Suppose first that $$(X, Y)$$ is uniformly distributed on $$S \times T$$. If $$A \in \mathscr S$$ and $$B \in \mathscr T$$ then $\P(X \in A, Y \in B) = \P[(X, Y) \in A \times B] = \frac{(\lambda \otimes \mu)(A \times B)}{(\lambda \otimes \mu)(S \times T)} = \frac{\lambda(A) \mu(B)}{\lambda(S) \mu(T)} = \frac{\lambda(A)}{\lambda(S)} \frac{\mu(B)}{\mu(T)}$ Taking $$B = T$$ in the displayed equation gives $$\P(X \in A) = \lambda(A) \big/ \lambda(S)$$ for $$A \in \mathscr S$$, so $$X$$ is uniformly distributed on $$S$$. Taking $$A = S$$ in the displayed equation gives $$\P(Y \in B) = \mu(B) \big/ \mu(T)$$ for $$B \in \mathscr T$$, so $$Y$$ is uniformly distributed on $$T$$. Returning to the displayed equation generally gives $$\P(X \in A, Y \in B) = \P(X \in A) \P(Y \in B)$$ for $$A \in \mathscr S$$ and $$B \in \mathscr T$$, so $$X$$ and $$Y$$ are independent.

Conversely, suppose that $$X$$ is uniformly distributed on $$S$$, $$Y$$ is uniformly distributed on $$T$$, and $$X$$ and $$Y$$ are independent.
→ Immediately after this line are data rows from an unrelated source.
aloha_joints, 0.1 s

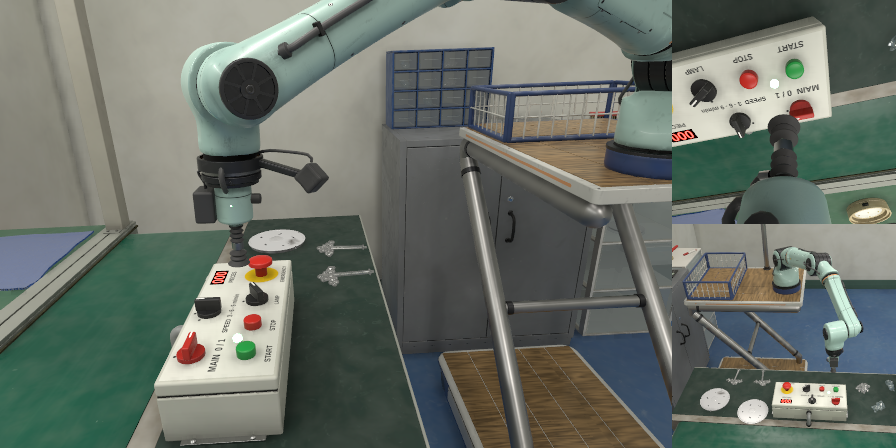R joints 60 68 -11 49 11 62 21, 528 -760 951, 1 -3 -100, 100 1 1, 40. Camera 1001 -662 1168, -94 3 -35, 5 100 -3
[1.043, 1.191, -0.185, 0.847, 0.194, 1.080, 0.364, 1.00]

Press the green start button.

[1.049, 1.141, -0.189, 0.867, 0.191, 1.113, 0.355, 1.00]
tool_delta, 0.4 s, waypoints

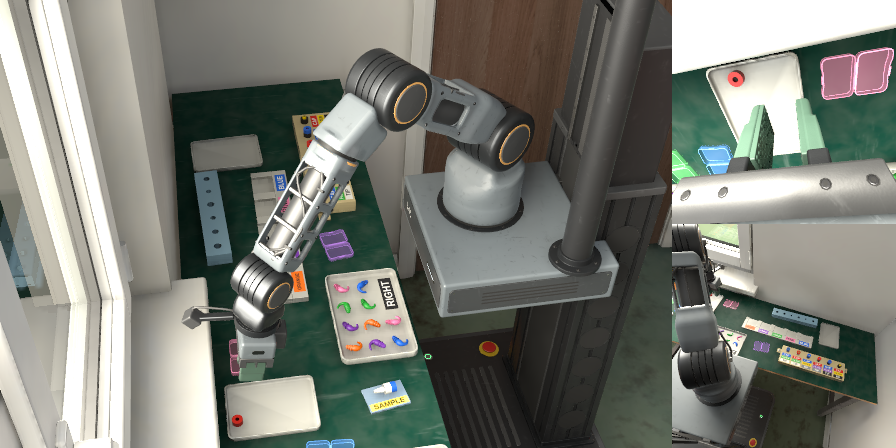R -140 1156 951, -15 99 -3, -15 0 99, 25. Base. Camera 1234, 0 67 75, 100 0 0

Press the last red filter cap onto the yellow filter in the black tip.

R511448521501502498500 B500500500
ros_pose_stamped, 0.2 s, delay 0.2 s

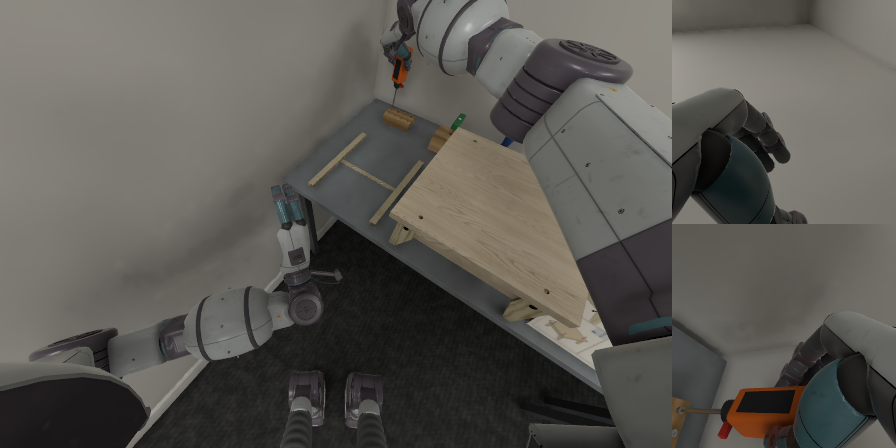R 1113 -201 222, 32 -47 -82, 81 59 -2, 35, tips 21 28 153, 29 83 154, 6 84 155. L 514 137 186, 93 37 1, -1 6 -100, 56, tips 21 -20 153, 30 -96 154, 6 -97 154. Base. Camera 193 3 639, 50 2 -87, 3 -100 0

Then for $$A \in \mathscr S$$ and $$B \in \mathscr T$$, $\P[(X, Y) \in A \times B] = \P(X \in A, Y \in B) = \P(X \in A) \P(Y \in B) = \frac{\lambda(A)}{\lambda(S)} \frac{\mu(B)}{\mu(T)} = \frac{\lambda(A) \mu(B)}{\lambda(S) \mu(T)} = \frac{(\lambda \otimes \mu)(A \times B)}{(\lambda \otimes \mu)(S \times T)}$ It then follows (see the section on existence and uniqueness of measures) that $$\P[(X, Y) \in C] = (\lambda \otimes \mu)(C) / (\lambda \otimes \mu)(S \times T)$$ for every $$C \in \mathscr S \otimes \mathscr T$$, so $$(X, Y)$$ is uniformly distributed on $$S \times T$$.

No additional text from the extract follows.